Конечно, оно не было хуже — в нем не рос лес самоубийц, воспоминания буквально рвались вперед, жаждали быть увиденными, но их обрывочность, незавершенность причиняли почти физическую боль. Каждый раз, когда в памяти мисс Сток всплывало лицо Кристиана, оно тут же начинало покрываться рябью и расплываться — женщина хотела забыть, отчаянно, страстно. Но, при этом, она хотела вечно помнить. Это сводило ее с ума.

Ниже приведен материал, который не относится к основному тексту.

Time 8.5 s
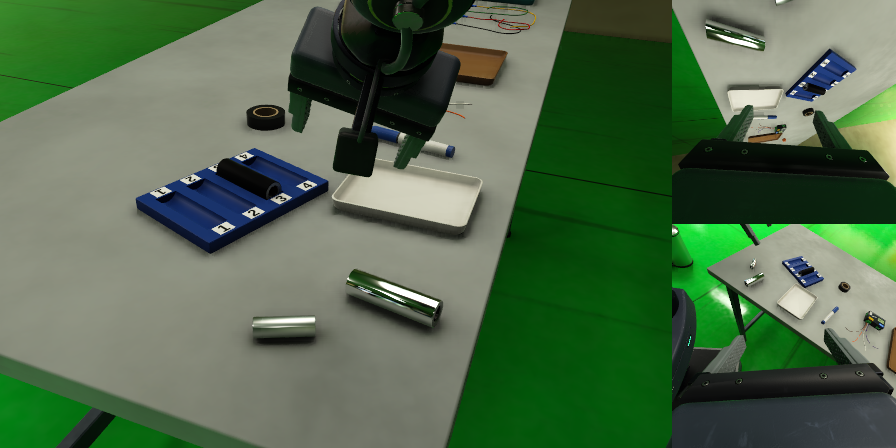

Кристиан был необычным ребенком, разумеется. Очень умный, хорошо развитый, он начал читать в два с половиной, к пяти легко считал в уме сложные арифметические примеры, отлично говорил, зачитывался детскими энциклопедиями и говорил, что станет ученым. Он был бы идеальным ребенком, сплошным источником радостей для родителей, если бы только не те случаи. «Те случаи», — так мисс Сток называла все необъяснимое в своем сыне. «Он урод или мутант, Элла», — так говорил ей муж. Она хотела бы всякий раз кричать на него, чтобы он не смел называть их сына уродом, а потом, лежа в постели спиной к нему, думала, что он прав.
Кристиан старался исправиться. Он действительно был умным мальчиком, и для него не было тайной отношение родителей к его странностям. Он пытался сдерживать себя, запретить себе делать «уродства», чтобы не огорчать маму и папу, он давал громкие обещания, что «больше так не будет». Но потом магия вырывалась снова.
Гермиона знала с поразительной точностью, что именно произойдет дальше, но не позволяла себе прерваться.
Она смотрела, как Кристиан постепенно рос, и, наконец, дошла до того рокового дня. Это был (мисс Сток помнила очень ясно) воскресный день, июль, стояла жара. Их маленькая семья отправилась в Лондон. Кристиан все сорок минут в поезде читал что-то, изредка отвлекаясь на пейзаж за окном, для того, чтобы тихо сказать: «Смотри, там лошади, мама!». Кажется, он немного стеснялся того, что ему это интересно.